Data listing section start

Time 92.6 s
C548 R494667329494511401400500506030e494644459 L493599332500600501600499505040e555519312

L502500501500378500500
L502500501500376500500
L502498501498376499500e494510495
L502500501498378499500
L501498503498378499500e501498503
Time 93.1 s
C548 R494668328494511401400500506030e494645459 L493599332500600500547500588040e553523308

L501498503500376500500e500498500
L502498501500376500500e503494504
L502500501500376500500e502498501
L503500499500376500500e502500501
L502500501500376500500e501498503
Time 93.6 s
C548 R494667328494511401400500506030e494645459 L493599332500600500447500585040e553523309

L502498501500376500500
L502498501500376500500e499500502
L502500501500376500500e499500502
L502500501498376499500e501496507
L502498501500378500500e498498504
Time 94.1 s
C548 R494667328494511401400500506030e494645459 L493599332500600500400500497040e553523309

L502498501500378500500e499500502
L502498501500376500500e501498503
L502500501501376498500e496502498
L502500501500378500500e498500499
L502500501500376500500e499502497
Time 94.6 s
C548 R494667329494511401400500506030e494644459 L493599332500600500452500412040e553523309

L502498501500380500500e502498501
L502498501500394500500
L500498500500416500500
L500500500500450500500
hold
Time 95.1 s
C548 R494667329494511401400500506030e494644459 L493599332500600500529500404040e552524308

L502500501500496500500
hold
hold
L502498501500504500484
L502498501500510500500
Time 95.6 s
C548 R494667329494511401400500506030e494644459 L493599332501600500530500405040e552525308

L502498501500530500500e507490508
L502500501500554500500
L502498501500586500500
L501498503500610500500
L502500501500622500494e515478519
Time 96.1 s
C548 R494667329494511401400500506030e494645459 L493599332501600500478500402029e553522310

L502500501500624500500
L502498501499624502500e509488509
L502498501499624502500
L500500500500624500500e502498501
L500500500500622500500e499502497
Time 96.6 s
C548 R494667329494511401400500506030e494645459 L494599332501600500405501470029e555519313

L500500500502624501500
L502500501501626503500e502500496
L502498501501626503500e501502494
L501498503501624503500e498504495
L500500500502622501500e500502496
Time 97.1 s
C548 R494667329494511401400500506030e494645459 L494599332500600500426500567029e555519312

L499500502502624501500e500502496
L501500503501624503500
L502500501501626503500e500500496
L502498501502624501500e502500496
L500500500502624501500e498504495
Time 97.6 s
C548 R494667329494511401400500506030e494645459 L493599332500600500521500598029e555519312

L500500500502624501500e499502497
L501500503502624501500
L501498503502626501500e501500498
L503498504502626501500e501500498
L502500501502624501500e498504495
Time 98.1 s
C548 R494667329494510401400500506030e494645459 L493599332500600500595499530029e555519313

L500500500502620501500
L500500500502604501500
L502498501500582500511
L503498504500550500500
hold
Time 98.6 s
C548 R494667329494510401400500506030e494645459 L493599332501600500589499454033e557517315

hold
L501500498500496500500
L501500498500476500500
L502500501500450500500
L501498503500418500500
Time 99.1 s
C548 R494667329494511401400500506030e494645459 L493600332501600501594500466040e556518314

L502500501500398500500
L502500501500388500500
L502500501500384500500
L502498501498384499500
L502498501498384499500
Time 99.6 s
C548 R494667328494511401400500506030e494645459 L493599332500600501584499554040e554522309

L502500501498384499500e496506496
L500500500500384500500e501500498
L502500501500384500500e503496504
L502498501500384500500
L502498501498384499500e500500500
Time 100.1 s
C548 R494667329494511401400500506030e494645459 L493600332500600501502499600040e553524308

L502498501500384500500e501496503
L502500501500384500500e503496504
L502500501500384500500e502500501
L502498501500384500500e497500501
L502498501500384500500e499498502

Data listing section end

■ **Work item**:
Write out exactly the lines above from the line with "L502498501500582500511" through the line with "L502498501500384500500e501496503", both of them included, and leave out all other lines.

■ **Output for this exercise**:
L502498501500582500511
L503498504500550500500
hold
Time 98.6 s
C548 R494667329494510401400500506030e494645459 L493599332501600500589499454033e557517315

hold
L501500498500496500500
L501500498500476500500
L502500501500450500500
L501498503500418500500
Time 99.1 s
C548 R494667329494511401400500506030e494645459 L493600332501600501594500466040e556518314

L502500501500398500500
L502500501500388500500
L502500501500384500500
L502498501498384499500
L502498501498384499500
Time 99.6 s
C548 R494667328494511401400500506030e494645459 L493599332500600501584499554040e554522309

L502500501498384499500e496506496
L500500500500384500500e501500498
L502500501500384500500e503496504
L502498501500384500500
L502498501498384499500e500500500
Time 100.1 s
C548 R494667329494511401400500506030e494645459 L493600332500600501502499600040e553524308

L502498501500384500500e501496503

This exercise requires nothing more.